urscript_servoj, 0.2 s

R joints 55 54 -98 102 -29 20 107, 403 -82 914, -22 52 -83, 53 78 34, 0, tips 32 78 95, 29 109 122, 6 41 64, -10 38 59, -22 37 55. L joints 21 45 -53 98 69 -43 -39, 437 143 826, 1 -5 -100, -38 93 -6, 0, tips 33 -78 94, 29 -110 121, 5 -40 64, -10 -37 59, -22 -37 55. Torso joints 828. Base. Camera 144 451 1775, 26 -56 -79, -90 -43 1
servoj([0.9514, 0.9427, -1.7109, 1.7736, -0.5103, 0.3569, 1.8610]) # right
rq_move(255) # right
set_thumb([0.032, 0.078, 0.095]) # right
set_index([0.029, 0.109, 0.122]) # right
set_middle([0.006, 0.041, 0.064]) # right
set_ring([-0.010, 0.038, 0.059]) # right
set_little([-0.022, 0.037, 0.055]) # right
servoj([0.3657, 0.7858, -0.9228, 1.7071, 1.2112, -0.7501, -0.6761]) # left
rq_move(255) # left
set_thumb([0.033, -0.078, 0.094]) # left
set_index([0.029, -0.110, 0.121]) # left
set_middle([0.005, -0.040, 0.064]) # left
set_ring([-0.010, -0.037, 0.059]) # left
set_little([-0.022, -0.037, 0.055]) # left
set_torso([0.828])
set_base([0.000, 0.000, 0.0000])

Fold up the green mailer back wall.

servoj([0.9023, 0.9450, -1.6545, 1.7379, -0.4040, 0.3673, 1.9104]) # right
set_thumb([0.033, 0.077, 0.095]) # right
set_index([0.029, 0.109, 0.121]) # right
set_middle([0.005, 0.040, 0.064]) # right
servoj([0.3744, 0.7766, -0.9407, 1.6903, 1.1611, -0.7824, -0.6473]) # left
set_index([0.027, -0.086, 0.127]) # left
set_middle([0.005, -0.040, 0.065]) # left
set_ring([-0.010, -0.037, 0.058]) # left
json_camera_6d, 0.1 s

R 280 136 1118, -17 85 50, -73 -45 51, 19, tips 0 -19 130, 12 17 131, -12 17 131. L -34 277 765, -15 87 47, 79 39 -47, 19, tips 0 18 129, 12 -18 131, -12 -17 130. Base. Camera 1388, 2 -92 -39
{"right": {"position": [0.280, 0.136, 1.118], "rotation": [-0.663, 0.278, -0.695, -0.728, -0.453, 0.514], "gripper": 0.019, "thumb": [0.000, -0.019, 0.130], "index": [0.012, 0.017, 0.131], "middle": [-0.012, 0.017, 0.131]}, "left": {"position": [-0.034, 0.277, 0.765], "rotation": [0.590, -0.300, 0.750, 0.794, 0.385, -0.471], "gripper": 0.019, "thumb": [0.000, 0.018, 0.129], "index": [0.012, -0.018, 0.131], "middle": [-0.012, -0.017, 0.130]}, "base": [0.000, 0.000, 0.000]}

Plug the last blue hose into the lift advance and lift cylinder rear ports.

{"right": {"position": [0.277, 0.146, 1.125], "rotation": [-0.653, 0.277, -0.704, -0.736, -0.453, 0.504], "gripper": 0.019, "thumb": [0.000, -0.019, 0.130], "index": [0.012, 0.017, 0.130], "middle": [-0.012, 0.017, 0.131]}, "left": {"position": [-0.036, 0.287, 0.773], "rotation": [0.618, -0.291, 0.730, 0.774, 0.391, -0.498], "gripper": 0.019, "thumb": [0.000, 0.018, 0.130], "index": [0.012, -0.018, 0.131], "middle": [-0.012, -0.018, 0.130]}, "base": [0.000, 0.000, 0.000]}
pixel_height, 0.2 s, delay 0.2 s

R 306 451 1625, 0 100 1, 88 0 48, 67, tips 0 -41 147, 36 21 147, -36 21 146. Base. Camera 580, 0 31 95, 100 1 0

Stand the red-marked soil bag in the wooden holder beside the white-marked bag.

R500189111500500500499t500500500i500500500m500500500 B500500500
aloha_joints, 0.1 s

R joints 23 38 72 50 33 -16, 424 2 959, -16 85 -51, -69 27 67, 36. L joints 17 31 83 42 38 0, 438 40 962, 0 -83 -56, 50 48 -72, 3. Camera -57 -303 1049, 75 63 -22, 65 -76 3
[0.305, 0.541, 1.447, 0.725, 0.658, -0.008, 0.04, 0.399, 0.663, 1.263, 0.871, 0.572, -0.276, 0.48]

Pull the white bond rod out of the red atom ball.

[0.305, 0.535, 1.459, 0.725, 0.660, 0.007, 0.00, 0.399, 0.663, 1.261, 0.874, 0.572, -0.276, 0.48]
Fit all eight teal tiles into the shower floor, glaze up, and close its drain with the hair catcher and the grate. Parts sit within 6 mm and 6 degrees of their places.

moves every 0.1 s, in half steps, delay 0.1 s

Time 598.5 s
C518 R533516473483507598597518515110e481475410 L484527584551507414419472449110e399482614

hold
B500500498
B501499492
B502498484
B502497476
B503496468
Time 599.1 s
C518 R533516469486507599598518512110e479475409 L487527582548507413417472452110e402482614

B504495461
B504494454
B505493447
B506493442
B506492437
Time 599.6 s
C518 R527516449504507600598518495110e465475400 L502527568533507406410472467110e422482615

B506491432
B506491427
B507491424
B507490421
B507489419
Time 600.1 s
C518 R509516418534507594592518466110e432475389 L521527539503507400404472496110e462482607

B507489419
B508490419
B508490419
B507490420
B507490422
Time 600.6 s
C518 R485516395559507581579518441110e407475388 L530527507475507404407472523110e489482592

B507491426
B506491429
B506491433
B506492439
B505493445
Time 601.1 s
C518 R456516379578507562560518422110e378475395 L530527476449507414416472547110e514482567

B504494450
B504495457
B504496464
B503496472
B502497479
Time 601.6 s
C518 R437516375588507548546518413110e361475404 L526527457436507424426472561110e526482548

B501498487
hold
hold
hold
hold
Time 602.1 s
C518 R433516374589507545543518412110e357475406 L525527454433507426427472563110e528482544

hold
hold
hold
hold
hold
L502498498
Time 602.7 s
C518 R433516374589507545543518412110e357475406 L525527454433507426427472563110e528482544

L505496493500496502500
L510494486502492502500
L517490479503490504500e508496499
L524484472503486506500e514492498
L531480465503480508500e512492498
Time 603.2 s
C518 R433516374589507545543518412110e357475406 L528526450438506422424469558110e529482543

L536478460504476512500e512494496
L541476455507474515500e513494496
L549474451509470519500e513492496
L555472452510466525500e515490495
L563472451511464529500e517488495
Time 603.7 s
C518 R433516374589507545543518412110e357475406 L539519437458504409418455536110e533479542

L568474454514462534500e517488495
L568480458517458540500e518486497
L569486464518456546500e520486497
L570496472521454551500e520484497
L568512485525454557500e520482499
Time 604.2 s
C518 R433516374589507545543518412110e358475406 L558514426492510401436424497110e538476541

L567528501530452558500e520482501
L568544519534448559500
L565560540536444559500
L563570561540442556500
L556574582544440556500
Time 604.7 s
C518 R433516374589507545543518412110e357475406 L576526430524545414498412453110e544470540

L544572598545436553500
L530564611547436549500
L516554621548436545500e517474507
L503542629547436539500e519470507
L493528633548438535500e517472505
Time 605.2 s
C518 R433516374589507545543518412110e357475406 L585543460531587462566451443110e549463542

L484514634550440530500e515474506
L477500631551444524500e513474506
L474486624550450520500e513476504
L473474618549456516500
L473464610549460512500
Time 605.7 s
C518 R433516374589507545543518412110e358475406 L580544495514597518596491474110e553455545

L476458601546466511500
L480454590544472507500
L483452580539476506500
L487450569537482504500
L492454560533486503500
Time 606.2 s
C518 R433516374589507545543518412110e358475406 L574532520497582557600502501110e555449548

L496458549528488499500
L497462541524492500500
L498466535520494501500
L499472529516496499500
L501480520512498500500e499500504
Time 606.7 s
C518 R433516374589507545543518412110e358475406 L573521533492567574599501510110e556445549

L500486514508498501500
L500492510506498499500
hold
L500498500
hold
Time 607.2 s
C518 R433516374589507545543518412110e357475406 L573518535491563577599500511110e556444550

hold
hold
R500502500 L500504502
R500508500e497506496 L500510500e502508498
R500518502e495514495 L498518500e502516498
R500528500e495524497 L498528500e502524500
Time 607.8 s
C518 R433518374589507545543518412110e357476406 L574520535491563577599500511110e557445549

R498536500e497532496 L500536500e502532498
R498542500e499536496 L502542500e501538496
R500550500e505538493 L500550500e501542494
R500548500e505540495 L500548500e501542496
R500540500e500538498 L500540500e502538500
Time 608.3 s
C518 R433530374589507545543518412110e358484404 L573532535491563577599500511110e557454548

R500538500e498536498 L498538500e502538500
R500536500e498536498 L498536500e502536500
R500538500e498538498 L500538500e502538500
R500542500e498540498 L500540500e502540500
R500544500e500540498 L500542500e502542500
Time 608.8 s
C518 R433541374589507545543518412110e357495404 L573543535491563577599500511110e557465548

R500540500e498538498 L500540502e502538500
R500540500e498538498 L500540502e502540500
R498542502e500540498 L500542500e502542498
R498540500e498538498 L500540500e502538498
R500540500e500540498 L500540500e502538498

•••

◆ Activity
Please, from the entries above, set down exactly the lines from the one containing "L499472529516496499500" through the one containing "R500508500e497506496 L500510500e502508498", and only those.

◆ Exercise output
L499472529516496499500
L501480520512498500500e499500504
Time 606.7 s
C518 R433516374589507545543518412110e358475406 L573521533492567574599501510110e556445549

L500486514508498501500
L500492510506498499500
hold
L500498500
hold
Time 607.2 s
C518 R433516374589507545543518412110e357475406 L573518535491563577599500511110e556444550

hold
hold
R500502500 L500504502
R500508500e497506496 L500510500e502508498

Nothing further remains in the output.